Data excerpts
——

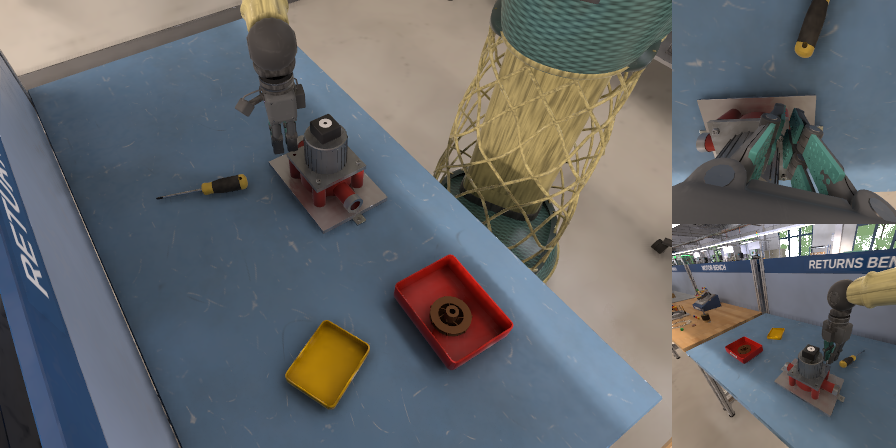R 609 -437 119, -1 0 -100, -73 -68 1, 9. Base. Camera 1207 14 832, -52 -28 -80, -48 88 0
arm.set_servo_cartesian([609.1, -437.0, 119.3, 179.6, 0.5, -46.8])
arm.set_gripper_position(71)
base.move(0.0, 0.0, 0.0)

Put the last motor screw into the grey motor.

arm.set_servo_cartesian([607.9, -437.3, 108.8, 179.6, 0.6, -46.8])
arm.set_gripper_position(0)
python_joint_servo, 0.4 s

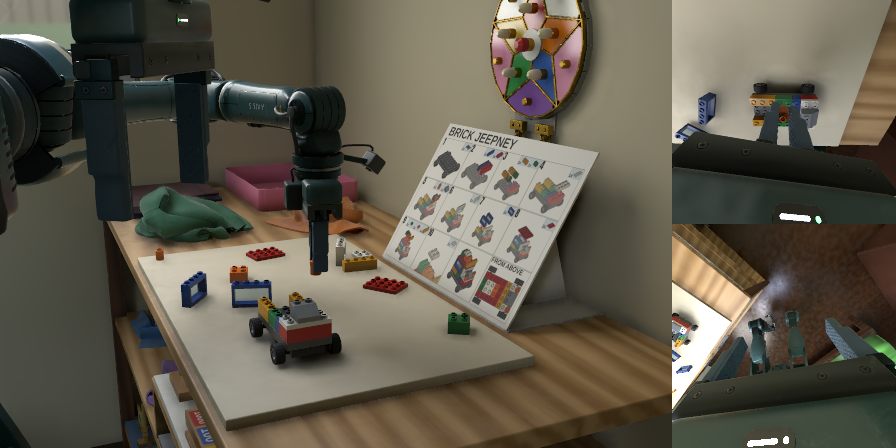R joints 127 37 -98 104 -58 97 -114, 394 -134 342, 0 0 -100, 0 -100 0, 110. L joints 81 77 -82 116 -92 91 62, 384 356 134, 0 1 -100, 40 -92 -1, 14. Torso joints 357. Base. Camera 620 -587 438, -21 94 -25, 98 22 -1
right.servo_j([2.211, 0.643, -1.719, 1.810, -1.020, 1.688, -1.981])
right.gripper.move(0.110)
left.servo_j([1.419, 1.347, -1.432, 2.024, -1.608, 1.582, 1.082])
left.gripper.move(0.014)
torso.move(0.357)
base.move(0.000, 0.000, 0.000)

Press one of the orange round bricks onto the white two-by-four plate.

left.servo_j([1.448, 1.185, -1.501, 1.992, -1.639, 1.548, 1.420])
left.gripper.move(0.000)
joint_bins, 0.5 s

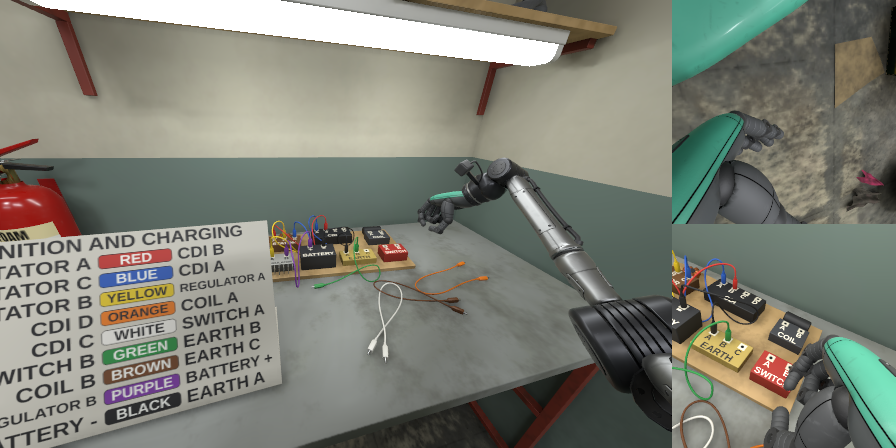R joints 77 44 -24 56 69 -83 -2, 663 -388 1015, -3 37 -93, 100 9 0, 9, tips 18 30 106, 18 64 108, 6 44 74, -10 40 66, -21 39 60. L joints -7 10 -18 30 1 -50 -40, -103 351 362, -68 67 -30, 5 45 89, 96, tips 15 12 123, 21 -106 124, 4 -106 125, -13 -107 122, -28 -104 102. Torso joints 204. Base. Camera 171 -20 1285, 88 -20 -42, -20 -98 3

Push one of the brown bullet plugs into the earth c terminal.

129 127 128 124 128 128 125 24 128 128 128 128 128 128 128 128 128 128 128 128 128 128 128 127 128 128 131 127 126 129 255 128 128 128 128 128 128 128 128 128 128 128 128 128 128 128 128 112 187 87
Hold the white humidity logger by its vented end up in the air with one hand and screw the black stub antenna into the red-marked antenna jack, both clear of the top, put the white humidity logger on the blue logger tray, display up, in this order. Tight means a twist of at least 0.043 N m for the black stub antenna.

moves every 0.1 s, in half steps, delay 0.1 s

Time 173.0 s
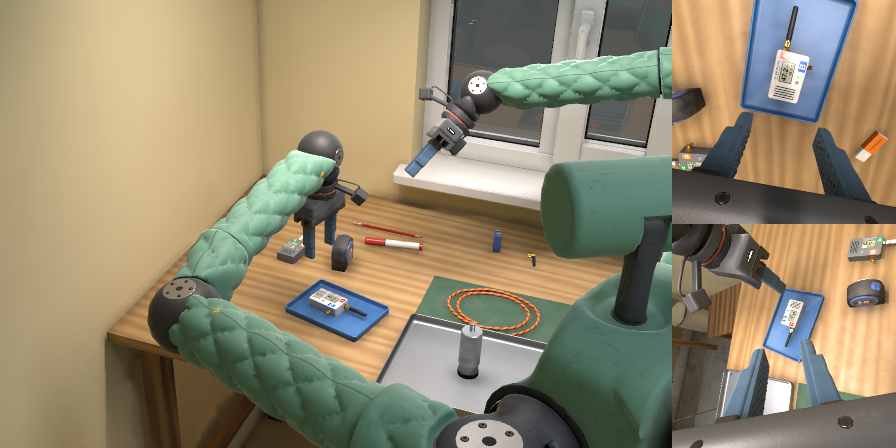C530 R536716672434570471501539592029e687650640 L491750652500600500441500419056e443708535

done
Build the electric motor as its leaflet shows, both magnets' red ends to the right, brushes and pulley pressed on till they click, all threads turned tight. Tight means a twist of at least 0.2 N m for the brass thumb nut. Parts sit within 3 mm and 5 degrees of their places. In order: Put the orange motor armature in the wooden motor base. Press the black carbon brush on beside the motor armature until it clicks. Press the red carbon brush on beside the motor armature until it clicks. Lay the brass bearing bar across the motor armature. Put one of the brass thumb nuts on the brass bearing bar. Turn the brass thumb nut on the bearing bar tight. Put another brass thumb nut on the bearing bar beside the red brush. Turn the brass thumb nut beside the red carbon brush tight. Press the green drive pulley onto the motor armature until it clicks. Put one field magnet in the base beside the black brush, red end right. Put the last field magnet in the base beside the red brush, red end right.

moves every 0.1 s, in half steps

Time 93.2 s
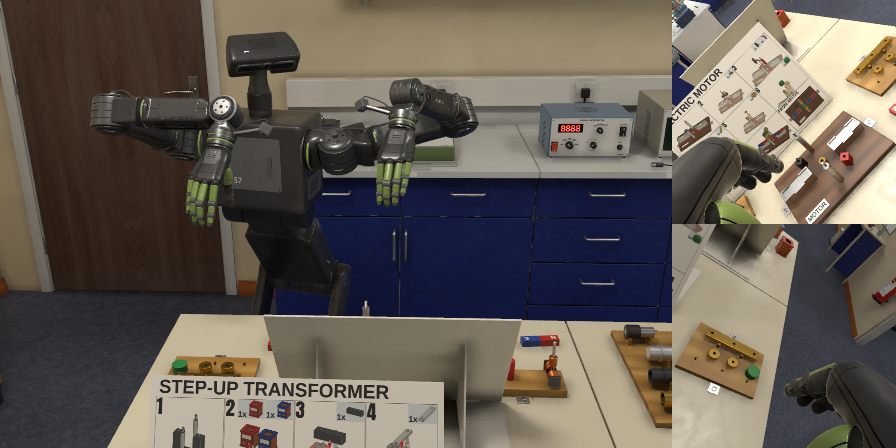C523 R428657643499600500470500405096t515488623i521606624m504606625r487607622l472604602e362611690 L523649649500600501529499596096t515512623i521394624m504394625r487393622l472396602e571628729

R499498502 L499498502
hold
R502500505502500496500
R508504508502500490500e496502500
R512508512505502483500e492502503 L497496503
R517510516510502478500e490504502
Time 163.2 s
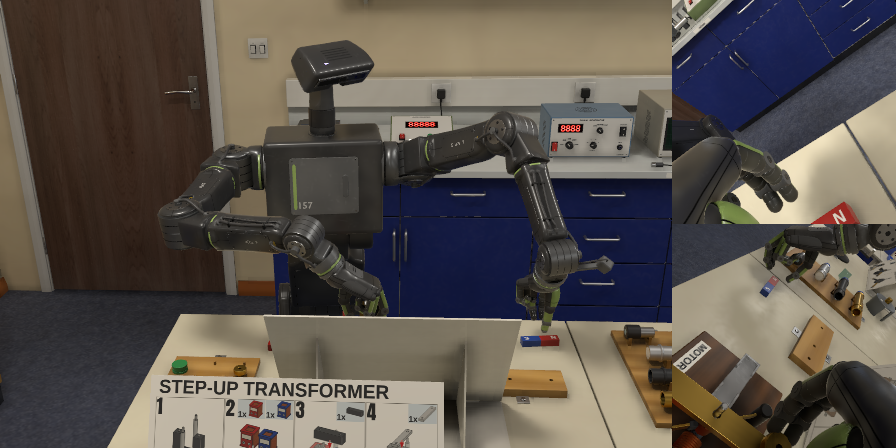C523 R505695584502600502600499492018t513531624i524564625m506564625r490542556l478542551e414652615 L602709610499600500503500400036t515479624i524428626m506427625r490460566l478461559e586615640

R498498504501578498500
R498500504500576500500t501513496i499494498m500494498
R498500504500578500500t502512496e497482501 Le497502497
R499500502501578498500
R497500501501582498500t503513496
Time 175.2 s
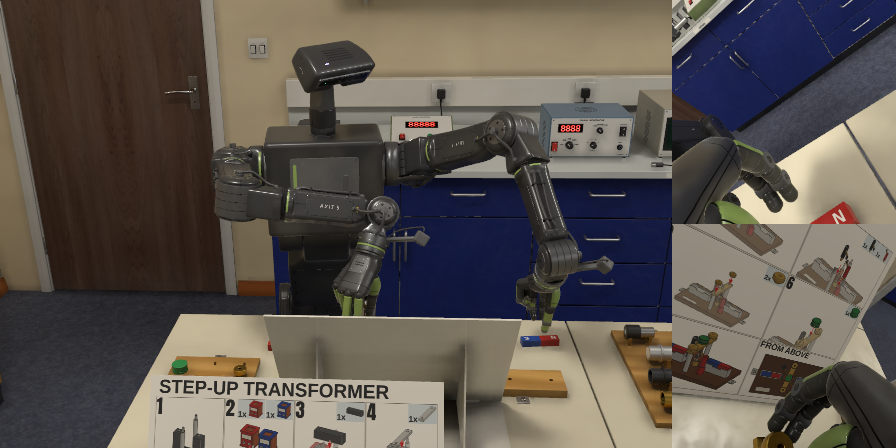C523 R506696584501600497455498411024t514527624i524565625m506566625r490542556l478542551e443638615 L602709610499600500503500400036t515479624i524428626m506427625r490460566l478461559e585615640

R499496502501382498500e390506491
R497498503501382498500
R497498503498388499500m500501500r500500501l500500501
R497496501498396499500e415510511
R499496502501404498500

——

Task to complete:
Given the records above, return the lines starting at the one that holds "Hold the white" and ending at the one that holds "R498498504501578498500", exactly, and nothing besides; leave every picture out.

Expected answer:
Hold the white humidity logger by its vented end up in the air with one hand and screw the black stub antenna into the red-marked antenna jack, both clear of the top, put the white humidity logger on the blue logger tray, display up, in this order. Tight means a twist of at least 0.043 N m for the black stub antenna.

moves every 0.1 s, in half steps, delay 0.1 s

Time 173.0 s
C530 R536716672434570471501539592029e687650640 L491750652500600500441500419056e443708535

done
Build the electric motor as its leaflet shows, both magnets' red ends to the right, brushes and pulley pressed on till they click, all threads turned tight. Tight means a twist of at least 0.2 N m for the brass thumb nut. Parts sit within 3 mm and 5 degrees of their places. In order: Put the orange motor armature in the wooden motor base. Press the black carbon brush on beside the motor armature until it clicks. Press the red carbon brush on beside the motor armature until it clicks. Lay the brass bearing bar across the motor armature. Put one of the brass thumb nuts on the brass bearing bar. Turn the brass thumb nut on the bearing bar tight. Put another brass thumb nut on the bearing bar beside the red brush. Turn the brass thumb nut beside the red carbon brush tight. Press the green drive pulley onto the motor armature until it clicks. Put one field magnet in the base beside the black brush, red end right. Put the last field magnet in the base beside the red brush, red end right.

moves every 0.1 s, in half steps

Time 93.2 s
C523 R428657643499600500470500405096t515488623i521606624m504606625r487607622l472604602e362611690 L523649649500600501529499596096t515512623i521394624m504394625r487393622l472396602e571628729

R499498502 L499498502
hold
R502500505502500496500
R508504508502500490500e496502500
R512508512505502483500e492502503 L497496503
R517510516510502478500e490504502
Time 163.2 s
C523 R505695584502600502600499492018t513531624i524564625m506564625r490542556l478542551e414652615 L602709610499600500503500400036t515479624i524428626m506427625r490460566l478461559e586615640

R498498504501578498500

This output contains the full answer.